Scientists packed the natural antimicrobial peptide LL-37 into tiny, sponge‑like particles called cubosomes and showed that these combos stick to and damage E. coli bacterial membranes, killing the bugs more effectively than the peptide alone.

Dispersions of cubic liquid crystalline phases, also known as cubosomes, have shown great promise as delivery vehicles for a wide range of medicines. Due to their ordered structure, comprising alternating hydrophilic and hydrophobic domains, cubosomes possess unique delivery properties and compatibility with both water-soluble and -insoluble drugs.

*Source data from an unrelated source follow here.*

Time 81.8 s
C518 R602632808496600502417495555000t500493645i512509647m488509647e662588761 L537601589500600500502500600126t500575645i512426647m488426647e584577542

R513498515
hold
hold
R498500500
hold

However, the drug delivery mechanism and cubosome interaction with human cells and bacteria are still poorly understood. Herein, we reveal how cubosomes loaded with the human cathelicidin antimicrobial peptide LL-37, a system with high bacteria-killing effect, interact with the bacterial membrane and provide new insights into the eradication mechanism. Combining the advanced experimental techniques neutron reflectivity and quartz crystal microbalance with dissipation monitoring, a mechanistic drug delivery model for LL-37-loaded cubosomes on bacterial mimicking bilayers was constructed. Moreover, the cubosome interaction with Escherichia coli was directly visualized using super-resolution laser scanning microscopy and cryogenic electron tomography. We could conclude that cubosomes loaded with LL-37 adsorbed and distorted bacterial membranes, providing evidence that the peptide-loaded cubosomes function as an antimicrobial unit.